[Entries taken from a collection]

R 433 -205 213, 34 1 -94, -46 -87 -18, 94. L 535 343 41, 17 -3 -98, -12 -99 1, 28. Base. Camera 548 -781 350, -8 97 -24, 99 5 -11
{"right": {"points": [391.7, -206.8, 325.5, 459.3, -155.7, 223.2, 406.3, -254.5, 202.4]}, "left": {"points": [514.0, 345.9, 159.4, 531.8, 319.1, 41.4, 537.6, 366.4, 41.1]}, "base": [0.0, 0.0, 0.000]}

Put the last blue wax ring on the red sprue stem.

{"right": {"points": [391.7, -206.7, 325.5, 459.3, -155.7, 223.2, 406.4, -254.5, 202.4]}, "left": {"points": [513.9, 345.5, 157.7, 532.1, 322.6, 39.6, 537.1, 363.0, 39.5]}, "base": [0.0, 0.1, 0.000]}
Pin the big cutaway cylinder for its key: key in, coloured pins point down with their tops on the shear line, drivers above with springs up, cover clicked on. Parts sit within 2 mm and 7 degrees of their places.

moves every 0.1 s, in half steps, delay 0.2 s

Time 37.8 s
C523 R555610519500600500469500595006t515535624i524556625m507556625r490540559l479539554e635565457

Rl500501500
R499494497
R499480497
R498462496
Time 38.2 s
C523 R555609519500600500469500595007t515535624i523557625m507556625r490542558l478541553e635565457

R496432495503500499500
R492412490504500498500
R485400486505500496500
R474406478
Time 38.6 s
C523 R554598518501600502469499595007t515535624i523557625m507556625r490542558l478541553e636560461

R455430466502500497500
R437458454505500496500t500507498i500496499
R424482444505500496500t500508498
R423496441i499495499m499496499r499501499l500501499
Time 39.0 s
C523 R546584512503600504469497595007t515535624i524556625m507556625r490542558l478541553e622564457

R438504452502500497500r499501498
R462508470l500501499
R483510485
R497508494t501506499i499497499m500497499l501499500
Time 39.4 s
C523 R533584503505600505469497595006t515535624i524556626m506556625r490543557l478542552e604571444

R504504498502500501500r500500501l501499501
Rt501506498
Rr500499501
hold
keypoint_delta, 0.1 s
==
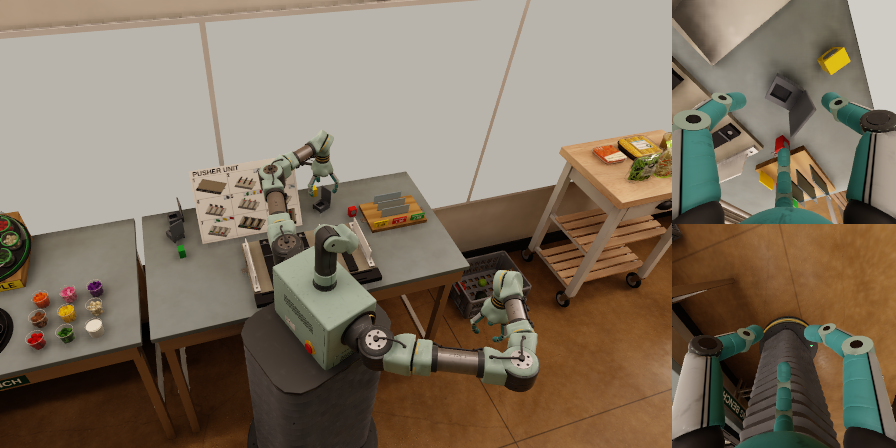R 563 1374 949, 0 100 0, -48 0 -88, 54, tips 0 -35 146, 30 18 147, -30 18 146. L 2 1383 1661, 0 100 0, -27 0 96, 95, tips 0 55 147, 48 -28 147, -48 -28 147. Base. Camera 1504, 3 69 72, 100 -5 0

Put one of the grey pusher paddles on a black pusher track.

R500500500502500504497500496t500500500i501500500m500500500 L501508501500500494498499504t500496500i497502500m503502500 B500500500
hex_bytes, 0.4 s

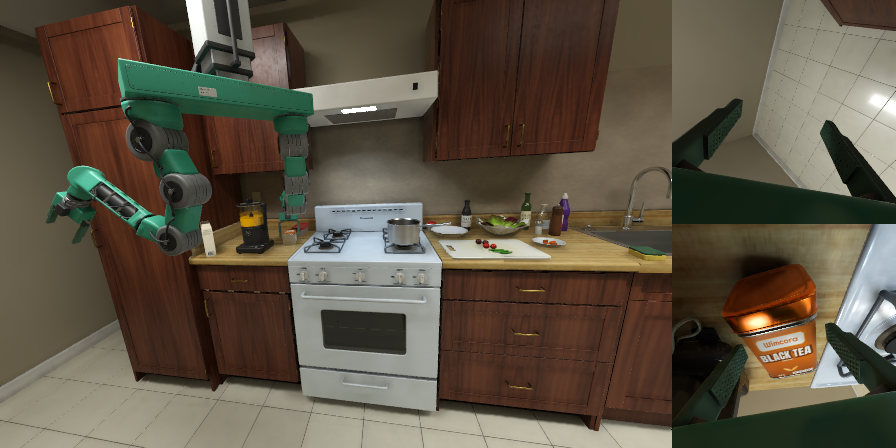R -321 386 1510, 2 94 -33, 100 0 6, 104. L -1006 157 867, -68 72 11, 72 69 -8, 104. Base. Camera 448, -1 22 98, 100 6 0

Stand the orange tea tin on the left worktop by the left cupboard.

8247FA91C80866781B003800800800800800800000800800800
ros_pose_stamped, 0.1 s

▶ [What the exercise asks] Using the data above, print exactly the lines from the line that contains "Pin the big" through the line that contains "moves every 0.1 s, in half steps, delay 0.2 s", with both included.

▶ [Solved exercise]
Pin the big cutaway cylinder for its key: key in, coloured pins point down with their tops on the shear line, drivers above with springs up, cover clicked on. Parts sit within 2 mm and 7 degrees of their places.

moves every 0.1 s, in half steps, delay 0.2 s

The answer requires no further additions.